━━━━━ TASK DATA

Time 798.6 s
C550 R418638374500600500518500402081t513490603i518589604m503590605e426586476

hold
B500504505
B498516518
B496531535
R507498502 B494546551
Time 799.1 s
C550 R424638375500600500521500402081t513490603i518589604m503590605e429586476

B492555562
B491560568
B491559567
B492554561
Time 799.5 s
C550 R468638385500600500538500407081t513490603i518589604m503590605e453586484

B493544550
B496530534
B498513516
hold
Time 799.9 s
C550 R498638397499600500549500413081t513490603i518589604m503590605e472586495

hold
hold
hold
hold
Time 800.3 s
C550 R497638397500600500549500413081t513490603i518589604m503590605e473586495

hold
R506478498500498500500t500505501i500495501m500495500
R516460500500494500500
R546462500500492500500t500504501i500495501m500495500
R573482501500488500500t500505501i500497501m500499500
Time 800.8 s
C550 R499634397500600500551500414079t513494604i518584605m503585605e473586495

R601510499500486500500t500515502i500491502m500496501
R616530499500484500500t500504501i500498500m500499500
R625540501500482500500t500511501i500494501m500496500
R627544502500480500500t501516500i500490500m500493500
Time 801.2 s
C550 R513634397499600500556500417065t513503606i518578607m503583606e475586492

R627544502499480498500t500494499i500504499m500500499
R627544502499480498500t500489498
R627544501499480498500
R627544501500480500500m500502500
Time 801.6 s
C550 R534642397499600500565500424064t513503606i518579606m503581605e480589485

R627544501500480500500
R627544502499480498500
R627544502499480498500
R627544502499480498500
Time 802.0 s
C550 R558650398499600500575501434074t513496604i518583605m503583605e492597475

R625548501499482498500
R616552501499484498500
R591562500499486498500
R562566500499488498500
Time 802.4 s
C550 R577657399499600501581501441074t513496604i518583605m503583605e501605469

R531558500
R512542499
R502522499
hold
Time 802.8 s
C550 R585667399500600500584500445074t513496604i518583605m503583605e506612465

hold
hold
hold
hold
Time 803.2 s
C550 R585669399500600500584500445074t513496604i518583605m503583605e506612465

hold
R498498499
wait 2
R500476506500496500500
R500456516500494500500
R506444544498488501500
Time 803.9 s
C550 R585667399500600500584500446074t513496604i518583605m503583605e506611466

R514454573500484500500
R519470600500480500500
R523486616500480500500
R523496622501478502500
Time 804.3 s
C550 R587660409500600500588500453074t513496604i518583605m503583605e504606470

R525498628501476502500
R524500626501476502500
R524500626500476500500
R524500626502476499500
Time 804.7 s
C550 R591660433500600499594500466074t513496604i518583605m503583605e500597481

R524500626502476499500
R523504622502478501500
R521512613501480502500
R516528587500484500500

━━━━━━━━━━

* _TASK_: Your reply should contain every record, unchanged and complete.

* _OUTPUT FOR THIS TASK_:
Time 798.6 s
C550 R418638374500600500518500402081t513490603i518589604m503590605e426586476

hold
B500504505
B498516518
B496531535
R507498502 B494546551
Time 799.1 s
C550 R424638375500600500521500402081t513490603i518589604m503590605e429586476

B492555562
B491560568
B491559567
B492554561
Time 799.5 s
C550 R468638385500600500538500407081t513490603i518589604m503590605e453586484

B493544550
B496530534
B498513516
hold
Time 799.9 s
C550 R498638397499600500549500413081t513490603i518589604m503590605e472586495

hold
hold
hold
hold
Time 800.3 s
C550 R497638397500600500549500413081t513490603i518589604m503590605e473586495

hold
R506478498500498500500t500505501i500495501m500495500
R516460500500494500500
R546462500500492500500t500504501i500495501m500495500
R573482501500488500500t500505501i500497501m500499500
Time 800.8 s
C550 R499634397500600500551500414079t513494604i518584605m503585605e473586495

R601510499500486500500t500515502i500491502m500496501
R616530499500484500500t500504501i500498500m500499500
R625540501500482500500t500511501i500494501m500496500
R627544502500480500500t501516500i500490500m500493500
Time 801.2 s
C550 R513634397499600500556500417065t513503606i518578607m503583606e475586492

R627544502499480498500t500494499i500504499m500500499
R627544502499480498500t500489498
R627544501499480498500
R627544501500480500500m500502500
Time 801.6 s
C550 R534642397499600500565500424064t513503606i518579606m503581605e480589485

R627544501500480500500
R627544502499480498500
R627544502499480498500
R627544502499480498500
Time 802.0 s
C550 R558650398499600500575501434074t513496604i518583605m503583605e492597475

R625548501499482498500
R616552501499484498500
R591562500499486498500
R562566500499488498500
Time 802.4 s
C550 R577657399499600501581501441074t513496604i518583605m503583605e501605469

R531558500
R512542499
R502522499
hold
Time 802.8 s
C550 R585667399500600500584500445074t513496604i518583605m503583605e506612465

hold
hold
hold
hold
Time 803.2 s
C550 R585669399500600500584500445074t513496604i518583605m503583605e506612465

hold
R498498499
wait 2
R500476506500496500500
R500456516500494500500
R506444544498488501500
Time 803.9 s
C550 R585667399500600500584500446074t513496604i518583605m503583605e506611466

R514454573500484500500
R519470600500480500500
R523486616500480500500
R523496622501478502500
Time 804.3 s
C550 R587660409500600500588500453074t513496604i518583605m503583605e504606470

R525498628501476502500
R524500626501476502500
R524500626500476500500
R524500626502476499500
Time 804.7 s
C550 R591660433500600499594500466074t513496604i518583605m503583605e500597481

R524500626502476499500
R523504622502478501500
R521512613501480502500
R516528587500484500500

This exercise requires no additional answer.